Arizona Passes Historic Water Legislation
In his January state of the state address, Governor Ducey called for a major new investment in water. On the last day of the 2022 legislative session, the Arizona Legislature passed an historic water bill, SB 1740, with overwhelming bipartisan support.
As passed by the Legislature, SB1740 will greatly enhance the Arizona Water Infrastructure Financing Authority (WIFA), which will be responsible for managing a $1 billion appropriation to address the water issues in our state. That money will be used for conservation, developing groundwater, or possibly importing water from other states.
WIFA is a statewide entity with the necessary new governance structure, duties, authorities, and staffing to promote water conservation, while identifying and developing new, innovative long-term water sources.
Under the legislation, WIFA will be tasked with finding new water solutions, but will not be a regulatory body. WIFA will achieve this through limited ownership and control of new water resources, as well as by providing financing to other water projects.
This legislation contains strong guiding principles and a purpose statement that will help to create a focused vision for fiscally responsible implementation. The enhancement of WIFA will enable Arizona to take a proactive approach to water management rather than relying on the federal government.
Arizona Supreme Court Reinstates Historic Tax Cuts
Back in mid-April, the Arizona Supreme Court ruled that last year’s historic income tax cuts cannot be referred to the November ballot. The Court ruled that the tax cut legislation, passed last session, cannot go to the ballot because it falls under the Arizona Constitution’s “support and maintenance” exception for citizen referenda.
Under the new law, rates for most taxpayers will drop to a flat 2.5% and revenue would be cut by $1.9 billion once the tax cuts are fully in place. That’s down from a range of 2.59% to 4.5%. This represents the largest tax cut in state history and the lowest flat tax in the nation.
The Legislature’s budget analysts, JLBC, said the average Arizonan earning between $75,000 and $100,000 will save $231 per year in state income taxes, and the average taxpayer earning between $500,000 and $1 million per year will save more than $12,000.
Arizona Expands School Voucher Program to All 1.1 Million Students
The Arizona Legislature passed the largest school voucher expansion in the country this session. House Bill 2853, sponsored by house majority leader representative Ben Toma, expands Arizona’s Empowerment Scholarship Accounts in the 2022-2023 school year to all 1.1 million Arizona students who are eligible to enroll in any public school in the state, including a preschool program for students with disabilities, a kindergarten program, any student in grades 1 through 12 and any other student who otherwise does not qualify for an ESA, and students who attended a nonpublic school for pupils with disabilities in the prior year.
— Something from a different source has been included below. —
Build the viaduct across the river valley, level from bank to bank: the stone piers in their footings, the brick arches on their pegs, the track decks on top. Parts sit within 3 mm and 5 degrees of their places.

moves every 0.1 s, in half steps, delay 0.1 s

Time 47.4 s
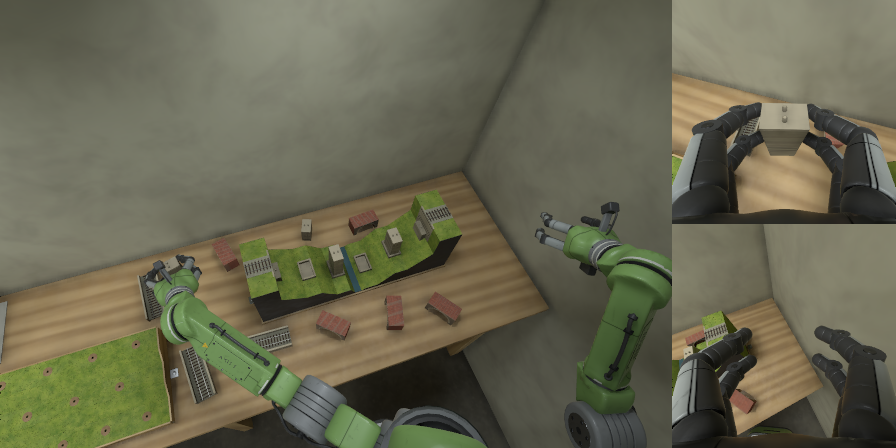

ESA dollars can be spent on anything a student needs, from tuition for a private school to tutoring or to homeschooling materials; however, the bill excludes allowing families to use ESA moneys to pay for computer hardware and technological devices primarily used for an educational purpose.
More than 11,775 students now use ESAs to attend private schools using public taxpayer dollars. The average student receives $6,641, or about 90% of per-pupil funding for a student attending a district public school.
While the legislation was signed into law, Arizona voters may have the final say on the matter. The education group Save Our Schools Arizona, which advocates on behalf of public school education, successfully referred a previous expansion of the ESA voucher program to the ballot in 2018 which was overwhelmingly rejected by the voters. The group once again plans to refer this expansion to the ballot.